Num estudo para determinar o que faz com que as pessoas sintam admiração, Keltner e uma equipa de investigação reuniram narrativas sobre a emoção de 26 países ao redor do mundo. “Escreva sobre uma ocasião em que você ficou louco”, instruíram ele e seus colaboradores. Usando esses relatos, Keltner desenvolveu o que chama de oito maravilhas da vida: beleza moral, natureza, movimento coletivo, música, arte, espiritualidade, grandes ideias e mortalidade. Incorporar essas maravilhas em sua vida para sentir admiração é “surpreendentemente fácil”, diz Keltner. Na verdade, você provavelmente já está fazendo isso.

Olhando do fundo de uma caverna de gelo
IMAGEMCRÉDITO: CLIQUE / GETTY
“A maioria das pessoas sente admiração com bastante regularidade”, ecoa Yaden. "A maioria das férias inclui excursões incríveis. As pessoas sobem ao topo das montanhas, vão a museus, visitam monumentos."
Keltner diz que há um equívoco de que a admiração é rara, mas pesquisas mostram que "na verdade é meio comum. A maioria das pessoas sente isso duas a três vezes por semana".
Outro equívoco sobre o espanto é que você não pode orquestrá-lo. “É tipo, cara, você já comprou ingressos para shows?” Keltner diz brincando. "O planejamento desse evento arruinou sua experiência de admiração? Não. Você pode encontrá-lo e planejá-lo."
Quer mais admiração em sua vida? Ouça uma música que lhe dê arrepios. Pense em alguém que te inspira. Dirija, caminhe ou ande de bicicleta até a vista mais bonita do seu bairro. Vá cantar com outras pessoas; vá se mover em uníssono com outras pessoas. Ao fazer isso, Keltner diz: "Pausa. Limpe sua mente. Esteja aberto."
De forma encorajadora, a pesquisa também indicou que encontrar admiração pode nem exigir sair de casa. Num estudo recente , Yaden e Marianna Graziosi, doutoranda na Universidade Hofstra, pediram aos participantes que recordassem uma altura em que ficaram maravilhados com um ente querido. Uma pessoa escreveu sobre sua esposa recebendo um diagnóstico terminal com uma graça surpreendente; outro contou ter ouvido a mãe descrever uma infância dolorosa.

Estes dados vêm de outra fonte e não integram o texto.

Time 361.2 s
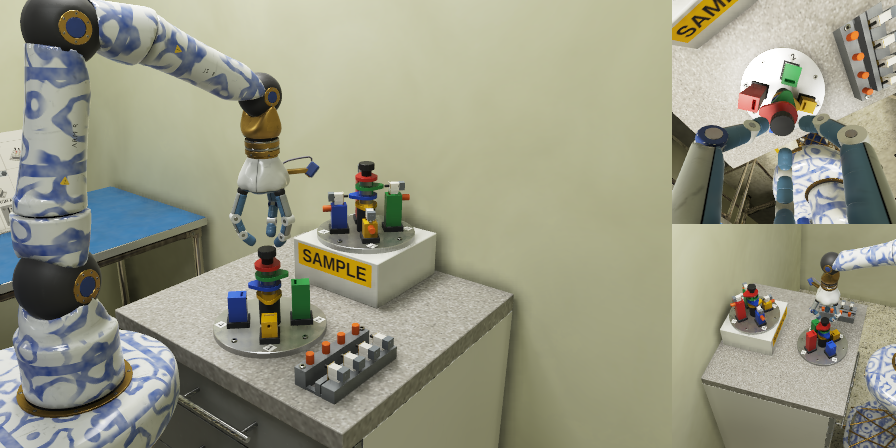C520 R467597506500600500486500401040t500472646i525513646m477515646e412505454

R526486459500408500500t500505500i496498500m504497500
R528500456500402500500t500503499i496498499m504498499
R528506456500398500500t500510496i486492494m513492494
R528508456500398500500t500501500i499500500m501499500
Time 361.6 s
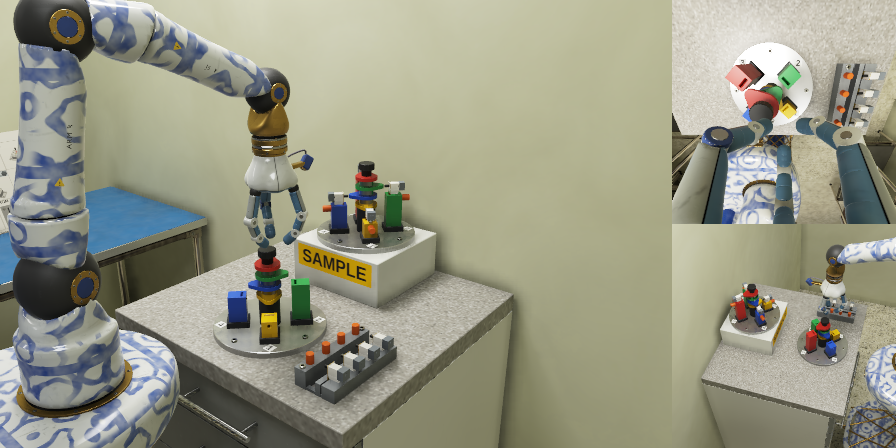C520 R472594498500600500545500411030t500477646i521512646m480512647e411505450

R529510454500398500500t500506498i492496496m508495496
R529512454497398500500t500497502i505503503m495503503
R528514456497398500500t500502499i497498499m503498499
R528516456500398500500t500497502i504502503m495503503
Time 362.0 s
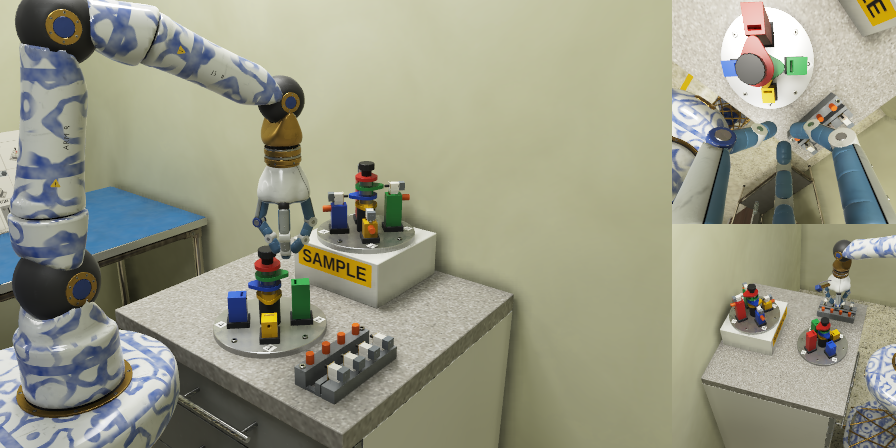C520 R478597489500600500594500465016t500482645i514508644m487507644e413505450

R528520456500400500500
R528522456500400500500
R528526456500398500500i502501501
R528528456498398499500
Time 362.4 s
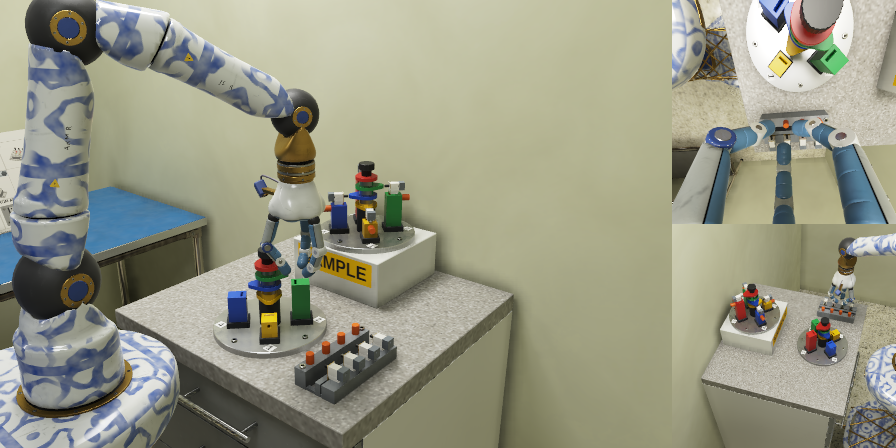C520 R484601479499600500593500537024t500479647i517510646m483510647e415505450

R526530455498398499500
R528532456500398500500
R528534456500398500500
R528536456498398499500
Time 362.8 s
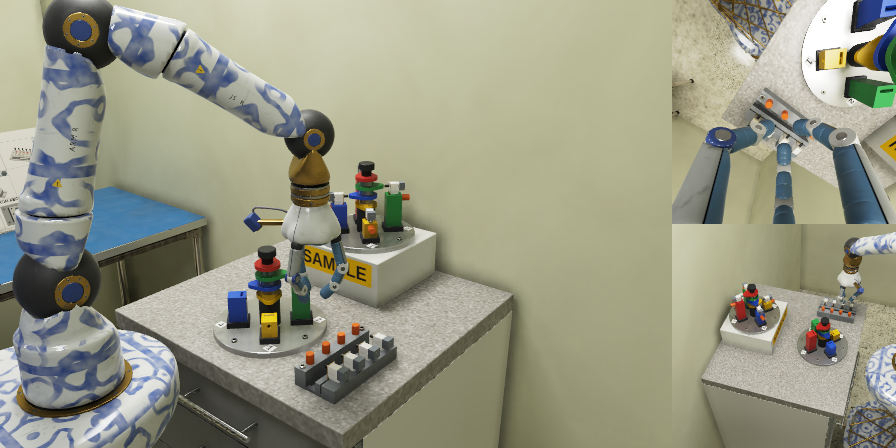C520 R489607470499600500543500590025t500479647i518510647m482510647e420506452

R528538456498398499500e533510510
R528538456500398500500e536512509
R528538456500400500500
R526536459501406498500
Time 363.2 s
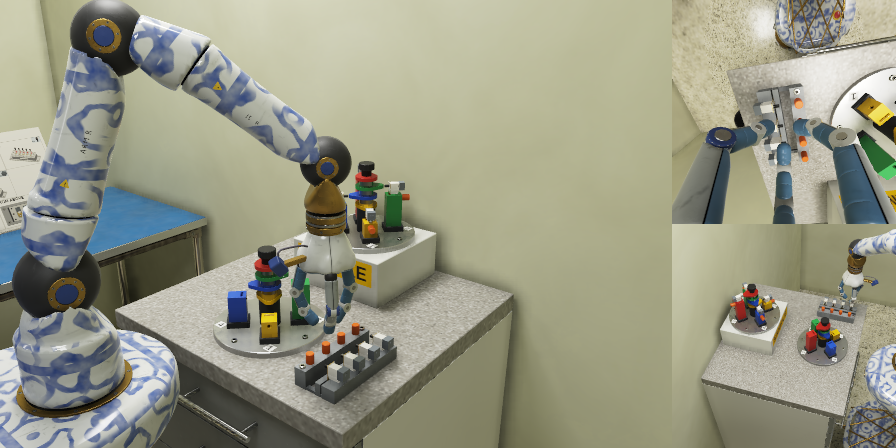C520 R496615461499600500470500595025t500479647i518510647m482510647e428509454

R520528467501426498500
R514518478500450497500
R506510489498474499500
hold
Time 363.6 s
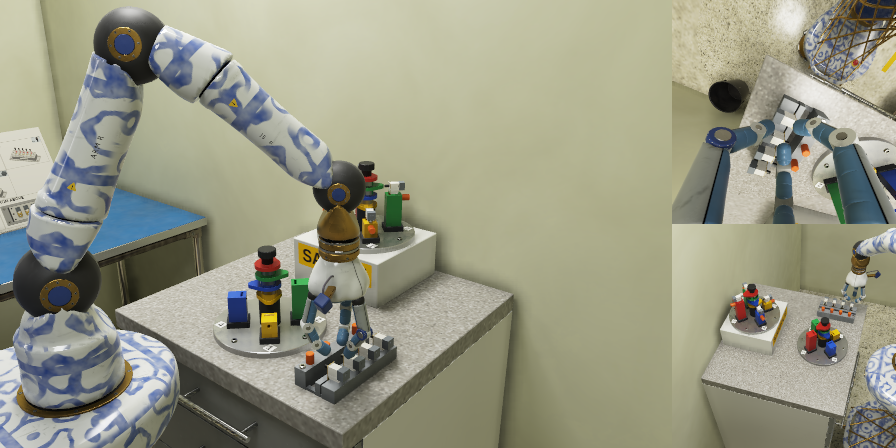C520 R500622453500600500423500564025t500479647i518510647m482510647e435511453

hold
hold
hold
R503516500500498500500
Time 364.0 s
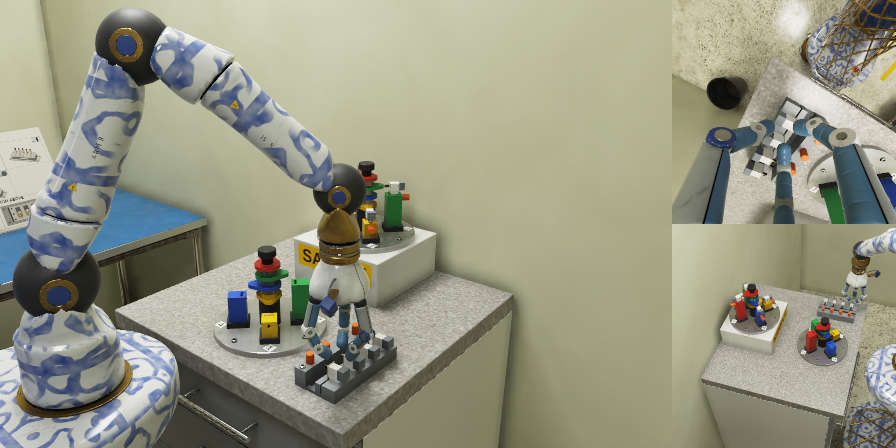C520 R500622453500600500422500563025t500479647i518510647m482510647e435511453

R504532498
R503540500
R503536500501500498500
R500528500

Ao usar a Escala de Experiência de Admiração, Yaden e Graziosi foram capazes de determinar que os sentimentos evocados pelas pessoas mais próximas de nós atendem à definição amplamente aceita de admiração.
Eles concluíram: “Talvez o espanto, embora seja uma resposta comum ao extraordinário, seja também uma resposta extraordinária ao comum”.
Ashley Stimpson é redatora freelance que mora em Maryland.